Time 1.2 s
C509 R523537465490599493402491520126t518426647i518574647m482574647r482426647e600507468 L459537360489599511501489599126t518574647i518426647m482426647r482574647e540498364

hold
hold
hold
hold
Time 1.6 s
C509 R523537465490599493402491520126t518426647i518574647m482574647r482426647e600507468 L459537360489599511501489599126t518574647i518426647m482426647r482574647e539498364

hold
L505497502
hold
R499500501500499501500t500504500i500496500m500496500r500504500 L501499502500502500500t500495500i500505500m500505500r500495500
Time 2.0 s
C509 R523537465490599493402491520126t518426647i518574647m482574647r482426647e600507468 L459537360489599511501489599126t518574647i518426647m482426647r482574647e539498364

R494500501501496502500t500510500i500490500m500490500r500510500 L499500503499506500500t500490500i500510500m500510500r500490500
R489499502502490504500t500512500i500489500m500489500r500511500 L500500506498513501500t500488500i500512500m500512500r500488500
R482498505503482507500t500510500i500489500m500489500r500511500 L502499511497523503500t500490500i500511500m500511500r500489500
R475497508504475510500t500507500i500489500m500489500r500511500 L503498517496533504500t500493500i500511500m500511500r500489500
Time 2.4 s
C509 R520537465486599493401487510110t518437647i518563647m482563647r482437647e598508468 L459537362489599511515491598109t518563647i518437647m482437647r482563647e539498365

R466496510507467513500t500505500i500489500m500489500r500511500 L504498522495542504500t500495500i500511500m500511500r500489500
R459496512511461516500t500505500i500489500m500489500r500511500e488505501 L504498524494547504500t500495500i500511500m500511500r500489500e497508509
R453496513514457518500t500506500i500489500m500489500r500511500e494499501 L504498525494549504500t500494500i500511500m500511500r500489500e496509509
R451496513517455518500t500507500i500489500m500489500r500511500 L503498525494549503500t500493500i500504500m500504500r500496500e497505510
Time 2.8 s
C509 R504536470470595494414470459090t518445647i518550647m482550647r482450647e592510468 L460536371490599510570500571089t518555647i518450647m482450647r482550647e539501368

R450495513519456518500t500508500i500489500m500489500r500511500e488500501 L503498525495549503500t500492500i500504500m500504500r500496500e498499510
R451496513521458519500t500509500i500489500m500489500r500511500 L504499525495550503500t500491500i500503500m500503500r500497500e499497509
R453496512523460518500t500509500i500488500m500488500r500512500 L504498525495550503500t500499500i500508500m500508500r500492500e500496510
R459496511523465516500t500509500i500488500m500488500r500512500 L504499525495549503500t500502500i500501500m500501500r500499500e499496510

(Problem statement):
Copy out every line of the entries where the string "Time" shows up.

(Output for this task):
Time 1.2 s
Time 1.6 s
Time 2.0 s
Time 2.4 s
Time 2.8 s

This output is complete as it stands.